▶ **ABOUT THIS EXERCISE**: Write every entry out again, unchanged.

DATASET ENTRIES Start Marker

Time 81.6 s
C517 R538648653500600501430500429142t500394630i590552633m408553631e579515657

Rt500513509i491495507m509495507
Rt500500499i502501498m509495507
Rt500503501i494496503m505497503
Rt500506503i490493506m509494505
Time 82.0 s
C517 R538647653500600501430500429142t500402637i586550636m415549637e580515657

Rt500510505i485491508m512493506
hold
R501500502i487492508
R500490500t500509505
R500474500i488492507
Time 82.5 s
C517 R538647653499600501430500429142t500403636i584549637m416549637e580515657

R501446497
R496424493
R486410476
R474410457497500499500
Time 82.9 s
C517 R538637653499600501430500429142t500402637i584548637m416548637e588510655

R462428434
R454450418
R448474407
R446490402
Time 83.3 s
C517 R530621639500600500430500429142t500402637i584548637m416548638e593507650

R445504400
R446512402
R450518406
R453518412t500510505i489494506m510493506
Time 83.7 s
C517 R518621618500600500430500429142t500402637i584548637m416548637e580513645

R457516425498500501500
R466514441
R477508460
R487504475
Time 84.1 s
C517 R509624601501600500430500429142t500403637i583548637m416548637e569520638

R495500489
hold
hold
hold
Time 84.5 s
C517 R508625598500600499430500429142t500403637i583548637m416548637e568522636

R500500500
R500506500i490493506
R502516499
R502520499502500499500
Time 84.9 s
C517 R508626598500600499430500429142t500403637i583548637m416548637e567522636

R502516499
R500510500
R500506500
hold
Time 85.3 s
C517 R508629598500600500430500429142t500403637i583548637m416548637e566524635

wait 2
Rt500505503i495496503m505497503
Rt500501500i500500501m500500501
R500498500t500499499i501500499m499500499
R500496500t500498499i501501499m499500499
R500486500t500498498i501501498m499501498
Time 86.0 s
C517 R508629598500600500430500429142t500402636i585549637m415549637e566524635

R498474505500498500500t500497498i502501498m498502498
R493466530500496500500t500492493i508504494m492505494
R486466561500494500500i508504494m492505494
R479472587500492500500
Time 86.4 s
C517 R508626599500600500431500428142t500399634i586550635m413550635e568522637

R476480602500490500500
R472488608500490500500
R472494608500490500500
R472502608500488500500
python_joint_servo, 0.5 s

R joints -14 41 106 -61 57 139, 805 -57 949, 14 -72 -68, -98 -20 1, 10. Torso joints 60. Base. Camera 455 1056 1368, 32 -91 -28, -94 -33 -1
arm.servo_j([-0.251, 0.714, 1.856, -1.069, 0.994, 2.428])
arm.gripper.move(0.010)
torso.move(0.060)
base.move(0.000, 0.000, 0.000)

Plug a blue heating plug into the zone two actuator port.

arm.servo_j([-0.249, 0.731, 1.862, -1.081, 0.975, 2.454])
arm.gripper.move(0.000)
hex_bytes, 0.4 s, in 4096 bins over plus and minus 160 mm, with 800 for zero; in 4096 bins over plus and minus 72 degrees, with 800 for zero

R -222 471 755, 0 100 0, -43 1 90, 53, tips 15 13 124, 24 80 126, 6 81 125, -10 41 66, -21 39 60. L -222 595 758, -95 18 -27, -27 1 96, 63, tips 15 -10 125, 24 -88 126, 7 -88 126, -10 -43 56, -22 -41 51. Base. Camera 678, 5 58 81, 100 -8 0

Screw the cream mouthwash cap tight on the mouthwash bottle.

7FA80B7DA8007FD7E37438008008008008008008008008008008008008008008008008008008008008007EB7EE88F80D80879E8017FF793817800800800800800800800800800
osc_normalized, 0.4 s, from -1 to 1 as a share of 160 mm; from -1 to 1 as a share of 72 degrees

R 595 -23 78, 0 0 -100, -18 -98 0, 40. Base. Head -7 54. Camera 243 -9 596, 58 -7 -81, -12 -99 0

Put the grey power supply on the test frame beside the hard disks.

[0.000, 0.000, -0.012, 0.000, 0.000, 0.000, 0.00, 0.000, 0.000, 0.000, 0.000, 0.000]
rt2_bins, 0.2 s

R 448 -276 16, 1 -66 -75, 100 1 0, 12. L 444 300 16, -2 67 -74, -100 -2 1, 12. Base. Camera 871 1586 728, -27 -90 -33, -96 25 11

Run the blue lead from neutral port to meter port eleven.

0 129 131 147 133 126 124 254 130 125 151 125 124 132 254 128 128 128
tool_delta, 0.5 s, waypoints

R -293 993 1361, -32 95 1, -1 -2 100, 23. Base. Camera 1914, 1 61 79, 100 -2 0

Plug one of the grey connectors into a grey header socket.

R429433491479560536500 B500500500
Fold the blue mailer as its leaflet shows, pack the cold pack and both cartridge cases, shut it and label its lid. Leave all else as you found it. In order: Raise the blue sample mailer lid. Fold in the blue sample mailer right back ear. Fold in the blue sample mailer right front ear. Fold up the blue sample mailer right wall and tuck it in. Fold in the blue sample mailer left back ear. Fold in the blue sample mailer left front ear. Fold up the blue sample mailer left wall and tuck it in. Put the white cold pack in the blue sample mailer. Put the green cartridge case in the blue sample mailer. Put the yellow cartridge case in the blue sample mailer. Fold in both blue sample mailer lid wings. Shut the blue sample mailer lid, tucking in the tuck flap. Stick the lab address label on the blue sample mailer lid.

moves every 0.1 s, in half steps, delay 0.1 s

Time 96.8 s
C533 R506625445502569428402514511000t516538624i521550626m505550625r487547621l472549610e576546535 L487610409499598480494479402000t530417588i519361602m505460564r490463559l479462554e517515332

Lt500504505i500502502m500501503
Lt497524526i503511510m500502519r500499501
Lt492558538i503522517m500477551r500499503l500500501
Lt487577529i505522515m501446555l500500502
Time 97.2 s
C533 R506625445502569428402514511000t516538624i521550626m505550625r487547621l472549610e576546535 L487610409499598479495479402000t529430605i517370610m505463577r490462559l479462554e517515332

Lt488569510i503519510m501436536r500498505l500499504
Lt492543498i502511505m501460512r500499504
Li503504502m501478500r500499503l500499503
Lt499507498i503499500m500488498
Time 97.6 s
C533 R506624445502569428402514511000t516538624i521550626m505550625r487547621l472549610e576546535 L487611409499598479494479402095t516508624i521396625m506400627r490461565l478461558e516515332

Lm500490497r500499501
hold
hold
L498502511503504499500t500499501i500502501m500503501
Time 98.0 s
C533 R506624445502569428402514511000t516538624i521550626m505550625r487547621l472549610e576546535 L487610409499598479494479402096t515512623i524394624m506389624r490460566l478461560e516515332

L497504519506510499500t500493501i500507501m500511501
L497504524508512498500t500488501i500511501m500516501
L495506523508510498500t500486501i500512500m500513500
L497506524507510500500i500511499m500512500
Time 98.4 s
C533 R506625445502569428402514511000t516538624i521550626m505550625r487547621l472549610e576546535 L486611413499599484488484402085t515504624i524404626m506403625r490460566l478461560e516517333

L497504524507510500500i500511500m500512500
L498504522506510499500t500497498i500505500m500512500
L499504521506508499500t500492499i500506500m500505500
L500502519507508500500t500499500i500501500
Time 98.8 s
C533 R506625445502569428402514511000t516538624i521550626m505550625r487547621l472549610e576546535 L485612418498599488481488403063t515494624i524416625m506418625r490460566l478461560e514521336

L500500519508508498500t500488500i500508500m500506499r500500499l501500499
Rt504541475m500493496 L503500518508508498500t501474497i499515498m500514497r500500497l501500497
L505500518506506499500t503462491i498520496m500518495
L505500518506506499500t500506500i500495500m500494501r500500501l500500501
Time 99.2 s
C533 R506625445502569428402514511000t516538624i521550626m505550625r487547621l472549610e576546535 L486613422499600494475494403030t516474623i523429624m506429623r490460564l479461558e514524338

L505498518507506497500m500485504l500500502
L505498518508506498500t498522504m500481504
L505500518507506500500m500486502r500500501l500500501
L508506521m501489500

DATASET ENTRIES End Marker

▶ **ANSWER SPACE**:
Time 81.6 s
C517 R538648653500600501430500429142t500394630i590552633m408553631e579515657

Rt500513509i491495507m509495507
Rt500500499i502501498m509495507
Rt500503501i494496503m505497503
Rt500506503i490493506m509494505
Time 82.0 s
C517 R538647653500600501430500429142t500402637i586550636m415549637e580515657

Rt500510505i485491508m512493506
hold
R501500502i487492508
R500490500t500509505
R500474500i488492507
Time 82.5 s
C517 R538647653499600501430500429142t500403636i584549637m416549637e580515657

R501446497
R496424493
R486410476
R474410457497500499500
Time 82.9 s
C517 R538637653499600501430500429142t500402637i584548637m416548637e588510655

R462428434
R454450418
R448474407
R446490402
Time 83.3 s
C517 R530621639500600500430500429142t500402637i584548637m416548638e593507650

R445504400
R446512402
R450518406
R453518412t500510505i489494506m510493506
Time 83.7 s
C517 R518621618500600500430500429142t500402637i584548637m416548637e580513645

R457516425498500501500
R466514441
R477508460
R487504475
Time 84.1 s
C517 R509624601501600500430500429142t500403637i583548637m416548637e569520638

R495500489
hold
hold
hold
Time 84.5 s
C517 R508625598500600499430500429142t500403637i583548637m416548637e568522636

R500500500
R500506500i490493506
R502516499
R502520499502500499500
Time 84.9 s
C517 R508626598500600499430500429142t500403637i583548637m416548637e567522636

R502516499
R500510500
R500506500
hold
Time 85.3 s
C517 R508629598500600500430500429142t500403637i583548637m416548637e566524635

wait 2
Rt500505503i495496503m505497503
Rt500501500i500500501m500500501
R500498500t500499499i501500499m499500499
R500496500t500498499i501501499m499500499
R500486500t500498498i501501498m499501498
Time 86.0 s
C517 R508629598500600500430500429142t500402636i585549637m415549637e566524635

R498474505500498500500t500497498i502501498m498502498
R493466530500496500500t500492493i508504494m492505494
R486466561500494500500i508504494m492505494
R479472587500492500500
Time 86.4 s
C517 R508626599500600500431500428142t500399634i586550635m413550635e568522637

R476480602500490500500
R472488608500490500500
R472494608500490500500
R472502608500488500500
python_joint_servo, 0.5 s

R joints -14 41 106 -61 57 139, 805 -57 949, 14 -72 -68, -98 -20 1, 10. Torso joints 60. Base. Camera 455 1056 1368, 32 -91 -28, -94 -33 -1
arm.servo_j([-0.251, 0.714, 1.856, -1.069, 0.994, 2.428])
arm.gripper.move(0.010)
torso.move(0.060)
base.move(0.000, 0.000, 0.000)

Plug a blue heating plug into the zone two actuator port.

arm.servo_j([-0.249, 0.731, 1.862, -1.081, 0.975, 2.454])
arm.gripper.move(0.000)
hex_bytes, 0.4 s, in 4096 bins over plus and minus 160 mm, with 800 for zero; in 4096 bins over plus and minus 72 degrees, with 800 for zero

R -222 471 755, 0 100 0, -43 1 90, 53, tips 15 13 124, 24 80 126, 6 81 125, -10 41 66, -21 39 60. L -222 595 758, -95 18 -27, -27 1 96, 63, tips 15 -10 125, 24 -88 126, 7 -88 126, -10 -43 56, -22 -41 51. Base. Camera 678, 5 58 81, 100 -8 0

Screw the cream mouthwash cap tight on the mouthwash bottle.

7FA80B7DA8007FD7E37438008008008008008008008008008008008008008008008008008008008008007EB7EE88F80D80879E8017FF793817800800800800800800800800800
osc_normalized, 0.4 s, from -1 to 1 as a share of 160 mm; from -1 to 1 as a share of 72 degrees

R 595 -23 78, 0 0 -100, -18 -98 0, 40. Base. Head -7 54. Camera 243 -9 596, 58 -7 -81, -12 -99 0

Put the grey power supply on the test frame beside the hard disks.

[0.000, 0.000, -0.012, 0.000, 0.000, 0.000, 0.00, 0.000, 0.000, 0.000, 0.000, 0.000]
rt2_bins, 0.2 s

R 448 -276 16, 1 -66 -75, 100 1 0, 12. L 444 300 16, -2 67 -74, -100 -2 1, 12. Base. Camera 871 1586 728, -27 -90 -33, -96 25 11

Run the blue lead from neutral port to meter port eleven.

0 129 131 147 133 126 124 254 130 125 151 125 124 132 254 128 128 128
tool_delta, 0.5 s, waypoints

R -293 993 1361, -32 95 1, -1 -2 100, 23. Base. Camera 1914, 1 61 79, 100 -2 0

Plug one of the grey connectors into a grey header socket.

R429433491479560536500 B500500500
Fold the blue mailer as its leaflet shows, pack the cold pack and both cartridge cases, shut it and label its lid. Leave all else as you found it. In order: Raise the blue sample mailer lid. Fold in the blue sample mailer right back ear. Fold in the blue sample mailer right front ear. Fold up the blue sample mailer right wall and tuck it in. Fold in the blue sample mailer left back ear. Fold in the blue sample mailer left front ear. Fold up the blue sample mailer left wall and tuck it in. Put the white cold pack in the blue sample mailer. Put the green cartridge case in the blue sample mailer. Put the yellow cartridge case in the blue sample mailer. Fold in both blue sample mailer lid wings. Shut the blue sample mailer lid, tucking in the tuck flap. Stick the lab address label on the blue sample mailer lid.

moves every 0.1 s, in half steps, delay 0.1 s

Time 96.8 s
C533 R506625445502569428402514511000t516538624i521550626m505550625r487547621l472549610e576546535 L487610409499598480494479402000t530417588i519361602m505460564r490463559l479462554e517515332

Lt500504505i500502502m500501503
Lt497524526i503511510m500502519r500499501
Lt492558538i503522517m500477551r500499503l500500501
Lt487577529i505522515m501446555l500500502
Time 97.2 s
C533 R506625445502569428402514511000t516538624i521550626m505550625r487547621l472549610e576546535 L487610409499598479495479402000t529430605i517370610m505463577r490462559l479462554e517515332

Lt488569510i503519510m501436536r500498505l500499504
Lt492543498i502511505m501460512r500499504
Li503504502m501478500r500499503l500499503
Lt499507498i503499500m500488498
Time 97.6 s
C533 R506624445502569428402514511000t516538624i521550626m505550625r487547621l472549610e576546535 L487611409499598479494479402095t516508624i521396625m506400627r490461565l478461558e516515332

Lm500490497r500499501
hold
hold
L498502511503504499500t500499501i500502501m500503501
Time 98.0 s
C533 R506624445502569428402514511000t516538624i521550626m505550625r487547621l472549610e576546535 L487610409499598479494479402096t515512623i524394624m506389624r490460566l478461560e516515332

L497504519506510499500t500493501i500507501m500511501
L497504524508512498500t500488501i500511501m500516501
L495506523508510498500t500486501i500512500m500513500
L497506524507510500500i500511499m500512500
Time 98.4 s
C533 R506625445502569428402514511000t516538624i521550626m505550625r487547621l472549610e576546535 L486611413499599484488484402085t515504624i524404626m506403625r490460566l478461560e516517333

L497504524507510500500i500511500m500512500
L498504522506510499500t500497498i500505500m500512500
L499504521506508499500t500492499i500506500m500505500
L500502519507508500500t500499500i500501500
Time 98.8 s
C533 R506625445502569428402514511000t516538624i521550626m505550625r487547621l472549610e576546535 L485612418498599488481488403063t515494624i524416625m506418625r490460566l478461560e514521336

L500500519508508498500t500488500i500508500m500506499r500500499l501500499
Rt504541475m500493496 L503500518508508498500t501474497i499515498m500514497r500500497l501500497
L505500518506506499500t503462491i498520496m500518495
L505500518506506499500t500506500i500495500m500494501r500500501l500500501
Time 99.2 s
C533 R506625445502569428402514511000t516538624i521550626m505550625r487547621l472549610e576546535 L486613422499600494475494403030t516474623i523429624m506429623r490460564l479461558e514524338

L505498518507506497500m500485504l500500502
L505498518508506498500t498522504m500481504
L505500518507506500500m500486502r500500501l500500501
L508506521m501489500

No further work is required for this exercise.